How the pandemic affected physician compensation

By Jonathan Ford Hughes
Published May 19, 2021

Key Takeaways

A new Medicus Firm report on physician hiring and compensation offers a mixed bag of insights. First, the bad news: The cancelation of elective procedures directly and indirectly resulted in revenue declines and consequently, slowed hiring and chilled signing bonuses. The good news: This is likely a temporary phenomenon. Those patients who needed the elective procedures? They still need them.

“Looking at 2021 and beyond, the healthcare system will be challenged to respond to delays in care and the return of a high-demand healthcare environment,” the report reads. 

The report is based on the Medicus Firm’s hundreds of job searches and placements across the U.S. Let’s take a deeper dive into the findings.

Annual Compensation

The big number: +24.72 percent

Psychiatrists saw the greatest increase in average annual compensation, bringing in $319,380. That’s a 24.72 percent year-over-year increase. The COVID-19 pandemic was and is accompanied by a shadow mental-health pandemic. According to the Kaiser Family Foundation, four in 10 U.S. adults have experienced anxiety or depressive disorder symptoms during the pandemic. In September 2020, the National Council for Behavioral Health reported that 52 percent of healthcare organizations saw an increase in demand for services. Sixty-five percent had to cancel, reschedule, or turn patients away. These data seem to indicate an increased demand for psychiatric services.

The small number: -23.33 percent

Cardiologists took the biggest hit in annual compensation, netting an average $345,000. That represents a 23.33 percent decrease, year over year. In May, the New York Times ran the following article, raising the concern of where all of the cardiac cases had gone. The American College of Cardiology published a study in January that showed nationwide, the number of deaths due to ischemic heart disease and hypertensive diseases increased during the early phases of the pandemic. 

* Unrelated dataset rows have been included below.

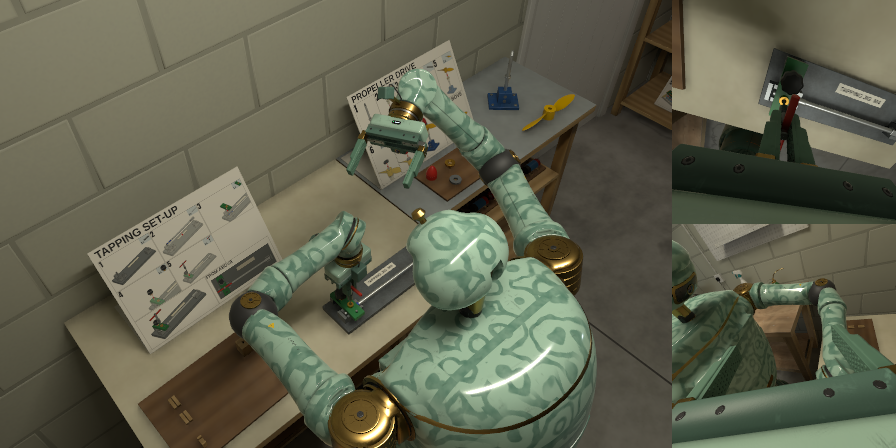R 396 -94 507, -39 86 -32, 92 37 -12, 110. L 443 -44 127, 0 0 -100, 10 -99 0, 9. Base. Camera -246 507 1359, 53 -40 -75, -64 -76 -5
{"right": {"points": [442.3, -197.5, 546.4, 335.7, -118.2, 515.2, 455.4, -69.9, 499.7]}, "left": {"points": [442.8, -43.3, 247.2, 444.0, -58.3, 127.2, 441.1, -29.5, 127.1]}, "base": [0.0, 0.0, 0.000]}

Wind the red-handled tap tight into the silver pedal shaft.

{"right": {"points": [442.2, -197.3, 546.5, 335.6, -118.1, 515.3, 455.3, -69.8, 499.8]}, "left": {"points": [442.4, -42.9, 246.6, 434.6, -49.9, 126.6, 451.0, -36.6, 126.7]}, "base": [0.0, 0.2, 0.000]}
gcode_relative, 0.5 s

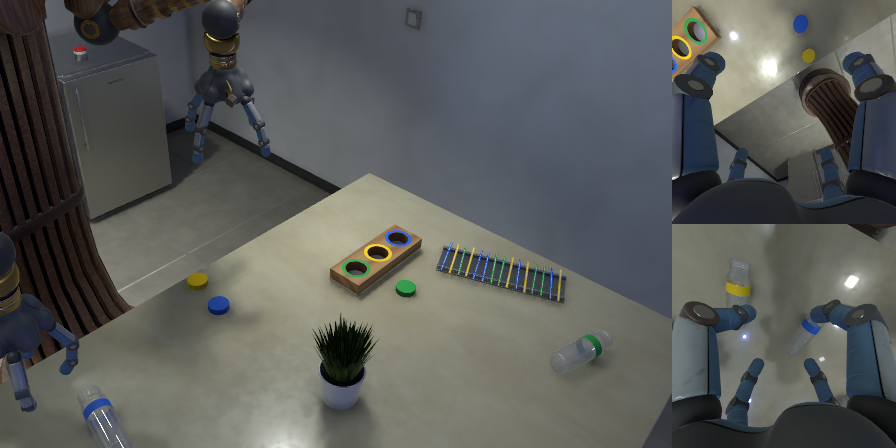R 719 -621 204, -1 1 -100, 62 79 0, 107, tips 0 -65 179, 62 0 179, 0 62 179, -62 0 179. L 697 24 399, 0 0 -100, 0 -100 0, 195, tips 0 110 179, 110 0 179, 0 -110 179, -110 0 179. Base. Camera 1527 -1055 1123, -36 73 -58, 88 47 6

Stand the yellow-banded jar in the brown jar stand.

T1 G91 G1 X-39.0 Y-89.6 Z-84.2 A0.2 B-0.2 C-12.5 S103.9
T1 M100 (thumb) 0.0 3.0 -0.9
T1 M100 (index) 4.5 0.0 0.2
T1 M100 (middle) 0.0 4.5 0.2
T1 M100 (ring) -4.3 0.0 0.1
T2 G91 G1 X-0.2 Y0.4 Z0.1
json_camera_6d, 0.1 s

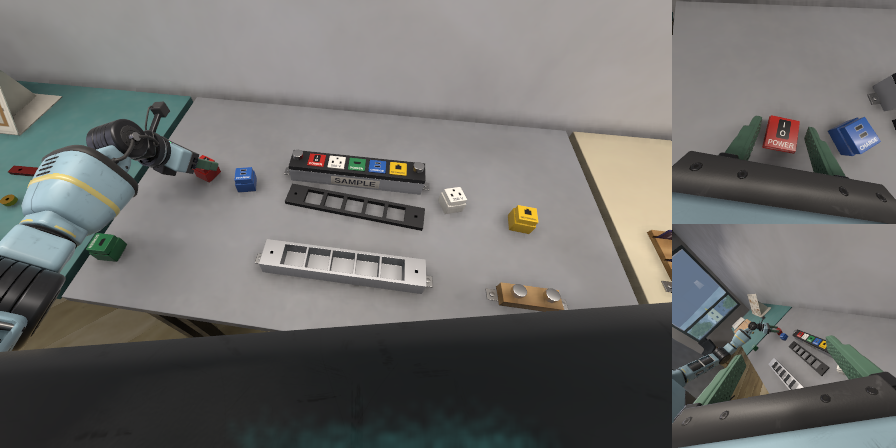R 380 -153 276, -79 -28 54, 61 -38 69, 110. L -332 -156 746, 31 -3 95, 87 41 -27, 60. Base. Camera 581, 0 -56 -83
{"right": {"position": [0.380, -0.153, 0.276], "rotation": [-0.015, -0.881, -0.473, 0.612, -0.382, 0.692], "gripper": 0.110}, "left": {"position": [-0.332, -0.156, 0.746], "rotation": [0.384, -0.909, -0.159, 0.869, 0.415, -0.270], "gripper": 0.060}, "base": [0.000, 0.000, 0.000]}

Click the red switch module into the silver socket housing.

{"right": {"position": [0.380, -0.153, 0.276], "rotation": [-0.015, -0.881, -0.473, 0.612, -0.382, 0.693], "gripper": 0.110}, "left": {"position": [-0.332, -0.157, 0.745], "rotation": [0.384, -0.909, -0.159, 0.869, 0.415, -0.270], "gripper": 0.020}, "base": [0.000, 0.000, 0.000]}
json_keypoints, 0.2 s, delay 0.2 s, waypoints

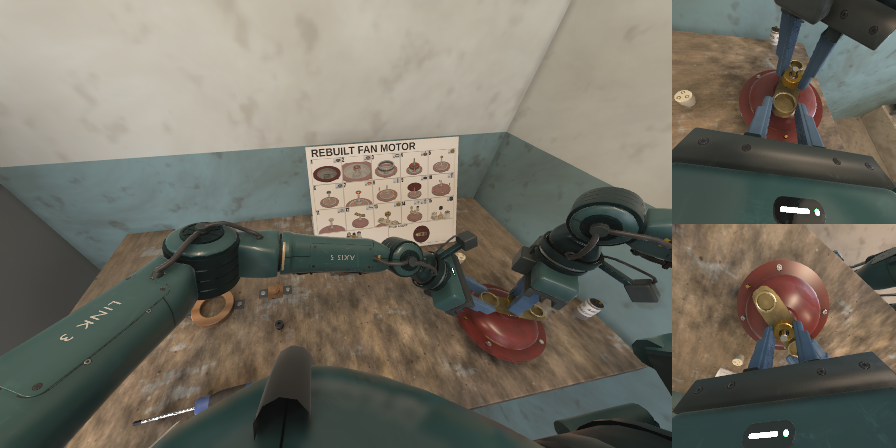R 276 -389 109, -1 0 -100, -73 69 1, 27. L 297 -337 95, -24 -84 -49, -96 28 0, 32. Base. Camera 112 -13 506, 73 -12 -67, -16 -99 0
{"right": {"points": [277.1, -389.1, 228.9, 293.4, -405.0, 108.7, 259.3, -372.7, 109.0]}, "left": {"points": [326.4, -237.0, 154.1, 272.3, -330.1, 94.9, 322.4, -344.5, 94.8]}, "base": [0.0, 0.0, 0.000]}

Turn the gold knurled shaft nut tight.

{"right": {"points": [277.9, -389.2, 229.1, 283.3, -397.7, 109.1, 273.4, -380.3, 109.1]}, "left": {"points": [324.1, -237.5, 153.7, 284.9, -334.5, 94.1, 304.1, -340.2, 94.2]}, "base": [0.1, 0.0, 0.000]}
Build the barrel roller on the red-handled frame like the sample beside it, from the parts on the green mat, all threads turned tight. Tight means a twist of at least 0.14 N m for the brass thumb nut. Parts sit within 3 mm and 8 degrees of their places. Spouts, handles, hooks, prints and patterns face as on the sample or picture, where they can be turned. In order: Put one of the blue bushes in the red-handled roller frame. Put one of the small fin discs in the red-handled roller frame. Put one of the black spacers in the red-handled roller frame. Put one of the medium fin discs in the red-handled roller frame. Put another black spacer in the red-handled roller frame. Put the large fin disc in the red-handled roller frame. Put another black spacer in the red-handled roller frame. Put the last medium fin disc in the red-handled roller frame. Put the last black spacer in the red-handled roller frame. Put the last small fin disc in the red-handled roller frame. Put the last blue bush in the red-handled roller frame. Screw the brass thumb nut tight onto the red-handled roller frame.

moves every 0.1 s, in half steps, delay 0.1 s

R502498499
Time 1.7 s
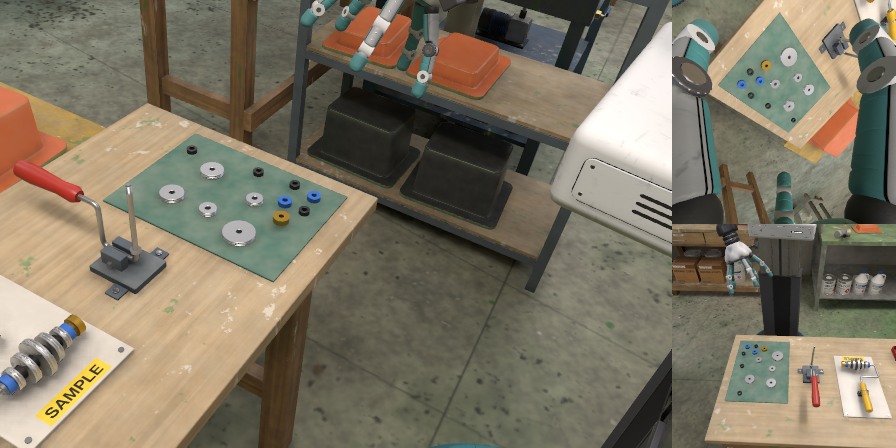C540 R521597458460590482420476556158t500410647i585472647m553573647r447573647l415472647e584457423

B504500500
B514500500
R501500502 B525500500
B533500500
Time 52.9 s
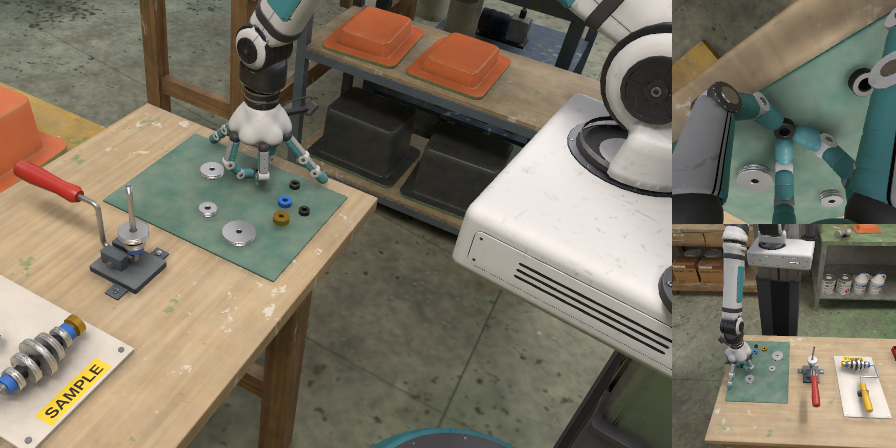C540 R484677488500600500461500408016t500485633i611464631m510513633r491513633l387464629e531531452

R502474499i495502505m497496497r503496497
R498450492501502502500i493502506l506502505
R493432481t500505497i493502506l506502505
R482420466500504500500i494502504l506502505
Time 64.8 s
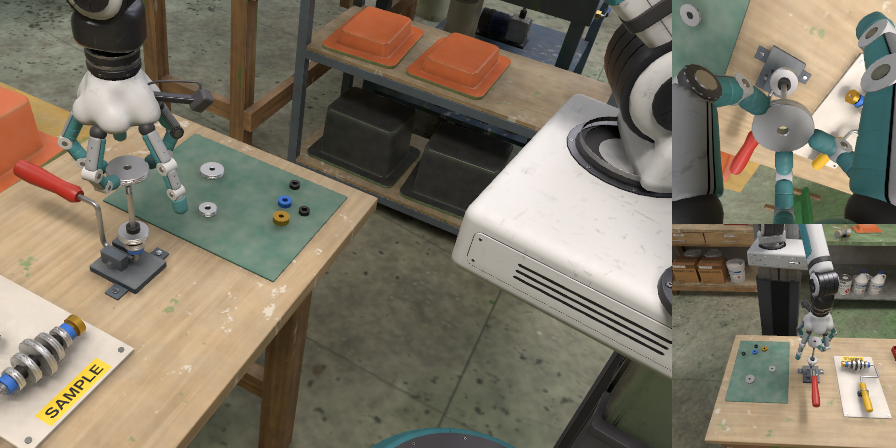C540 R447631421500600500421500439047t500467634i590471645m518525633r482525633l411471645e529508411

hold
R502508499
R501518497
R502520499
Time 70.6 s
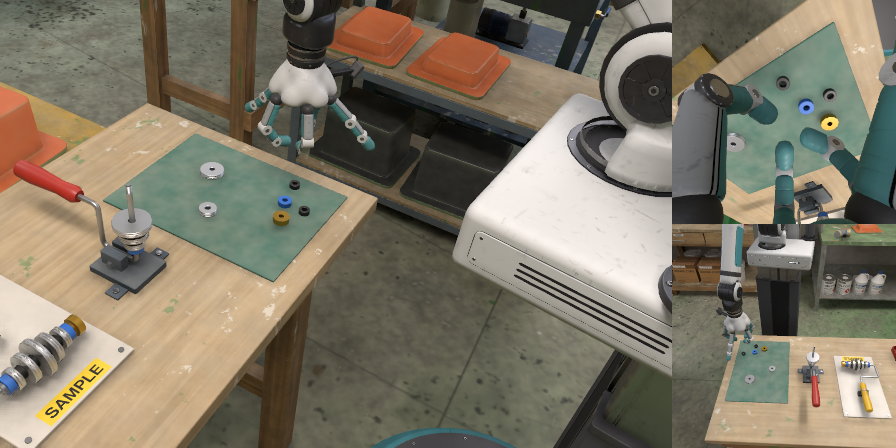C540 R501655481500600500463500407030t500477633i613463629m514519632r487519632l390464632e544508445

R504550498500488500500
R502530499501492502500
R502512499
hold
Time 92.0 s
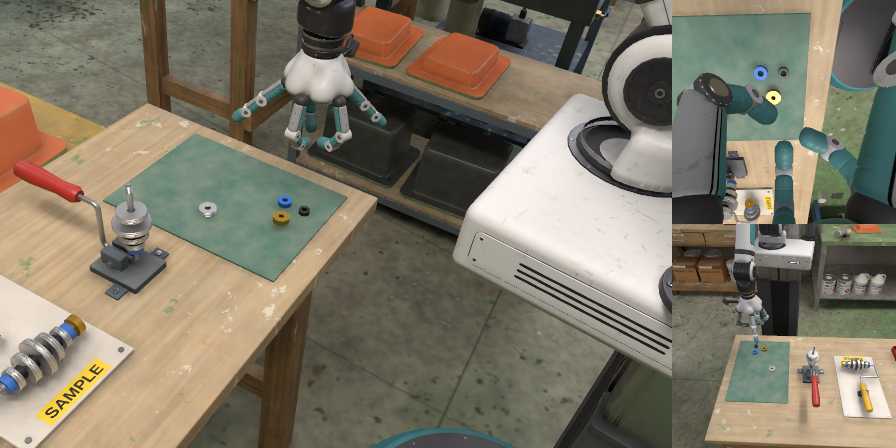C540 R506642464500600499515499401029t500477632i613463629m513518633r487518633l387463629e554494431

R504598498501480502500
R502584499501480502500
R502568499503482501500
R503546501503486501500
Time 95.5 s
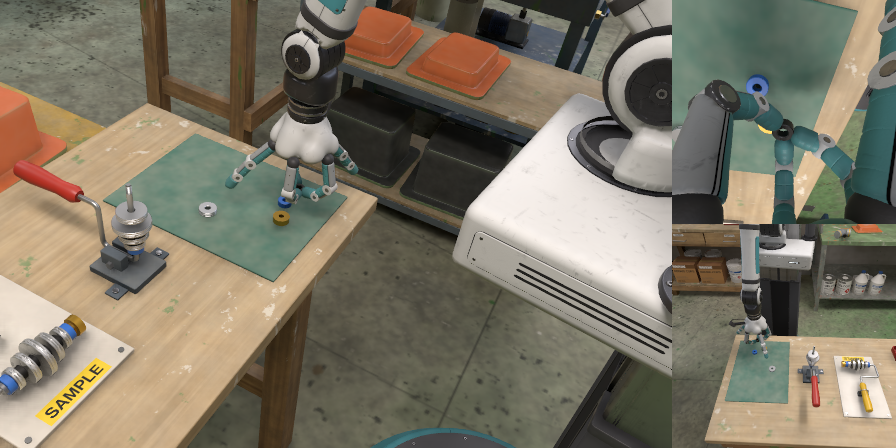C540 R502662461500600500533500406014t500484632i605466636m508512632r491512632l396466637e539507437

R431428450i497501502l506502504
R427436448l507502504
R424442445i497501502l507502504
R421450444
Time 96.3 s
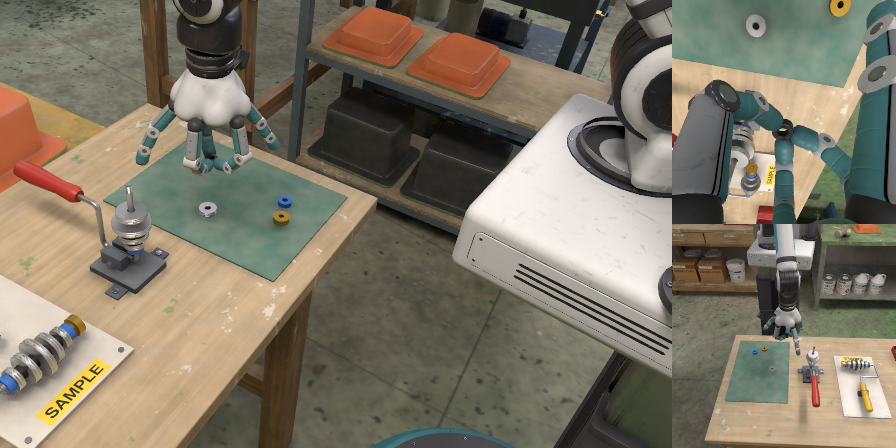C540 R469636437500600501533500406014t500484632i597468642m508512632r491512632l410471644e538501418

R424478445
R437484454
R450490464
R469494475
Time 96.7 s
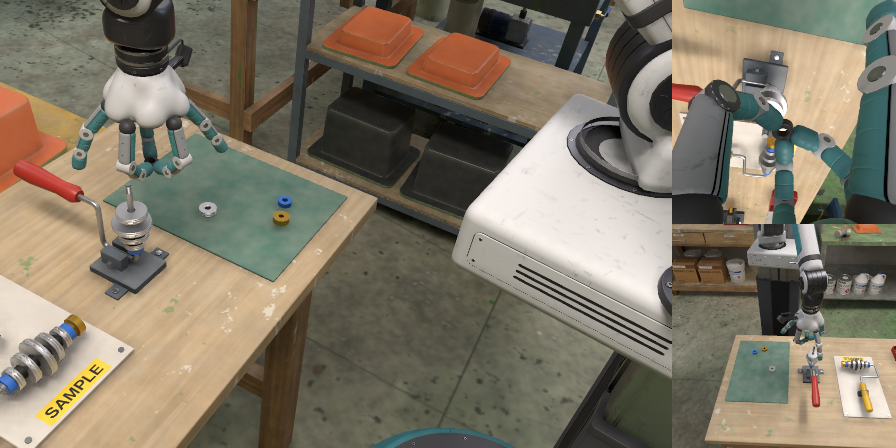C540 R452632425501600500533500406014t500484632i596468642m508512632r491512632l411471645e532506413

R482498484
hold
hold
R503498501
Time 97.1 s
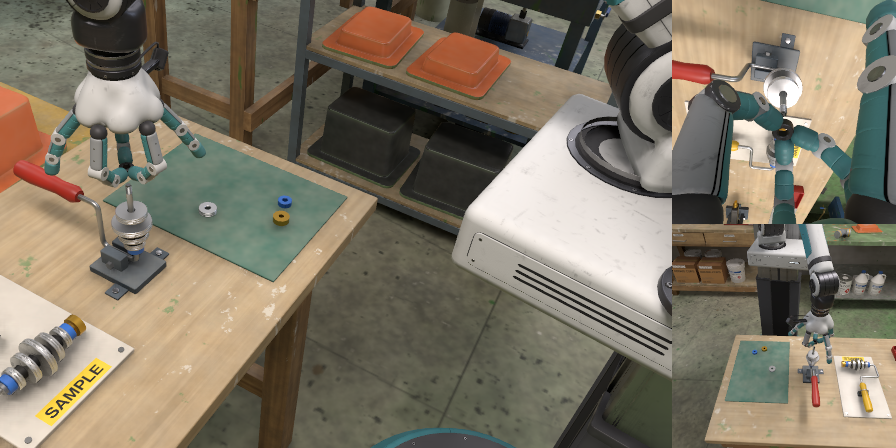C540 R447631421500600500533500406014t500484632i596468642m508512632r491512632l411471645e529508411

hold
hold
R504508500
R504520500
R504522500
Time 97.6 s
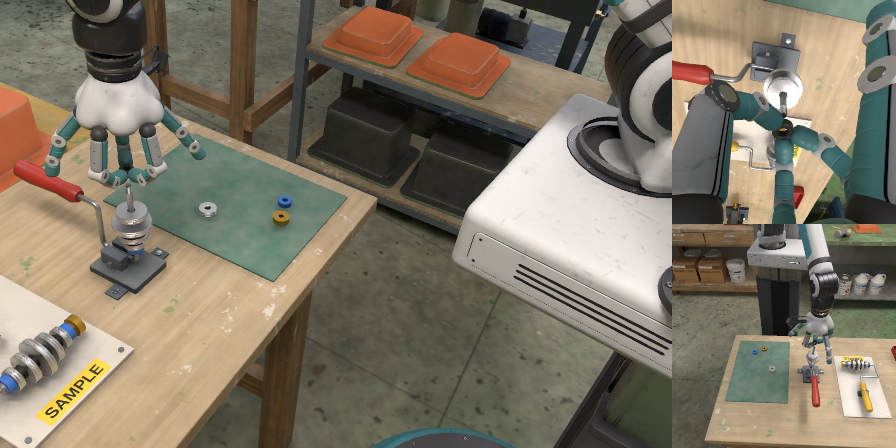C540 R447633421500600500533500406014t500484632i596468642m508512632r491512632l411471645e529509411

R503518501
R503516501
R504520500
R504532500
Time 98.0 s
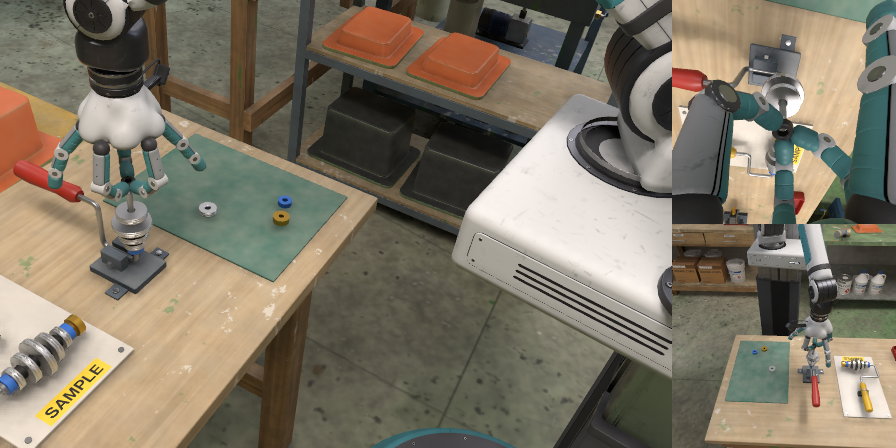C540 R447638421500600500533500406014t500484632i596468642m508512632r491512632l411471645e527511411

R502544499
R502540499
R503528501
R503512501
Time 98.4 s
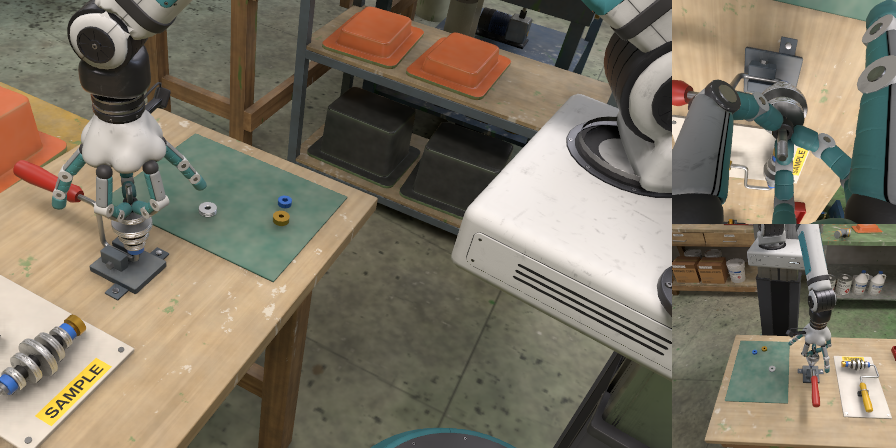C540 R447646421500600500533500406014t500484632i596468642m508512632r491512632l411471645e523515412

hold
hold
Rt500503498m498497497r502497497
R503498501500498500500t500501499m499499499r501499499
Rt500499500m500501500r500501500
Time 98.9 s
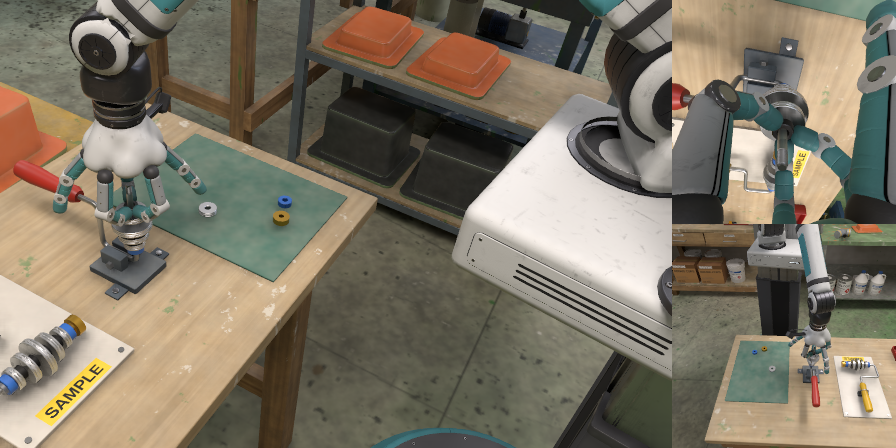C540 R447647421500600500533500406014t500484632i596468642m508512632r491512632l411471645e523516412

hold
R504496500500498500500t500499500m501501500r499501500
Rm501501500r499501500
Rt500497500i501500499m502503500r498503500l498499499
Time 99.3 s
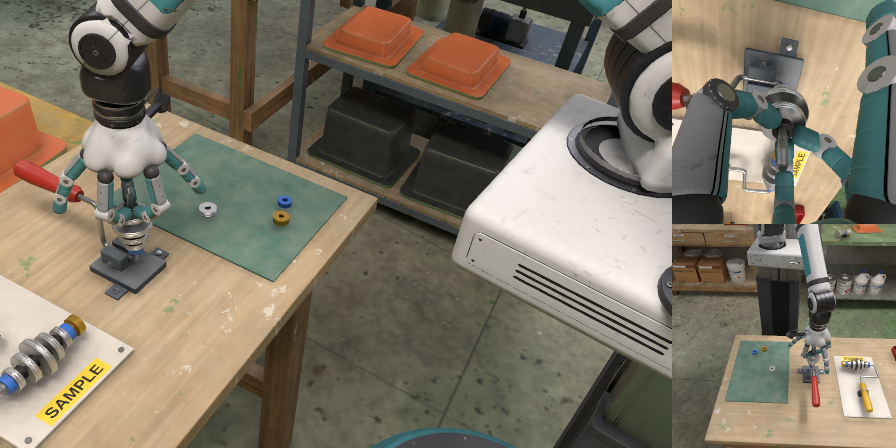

“The present findings support the idea that many patients suffered cardiovascular events without seeking medical attention, or presented in a delayed fashion and suffered worse clinical outcomes, as many practitioners feared,” the researchers wrote.

The top-five compensation gains by specialty (year-over-year change in parentheses)

  • Psychiatry: $319,380 (+24.72%)

  • Anesthesiology: $430,375 (+20.40%)

  • Urology: $537,500 (+16.53%)

  • General Surgery: $428,760 (9.76%)

  • Dermatology: $373,750 (+3.10%)

The top-five compensation declines by specialty (year-over-year change in parentheses)

  • Cardiology: $345,000 (-23.33%)

  • Gastroenterology: $498,125 (-11.58%)

  • Neurology: $345,000 (-6.08%)

  • OB/Gyn: $298,125 (-6.40%)

  • Internal medicine: $236,250 (-5.42%)

Signing Bonuses

The picture for signing bonuses in 2020 is slightly rosier. Seven out of 11 specialties saw year-over-year increases in signing bonuses. This could be a byproduct of the fact that despite the temporary blow to the healthcare system delivered by COVID-19, the physician shortage is here to stay. 

Seventy-seven percent of new hires received signing bonuses. Sums ranged from $3,000 to $220,000. 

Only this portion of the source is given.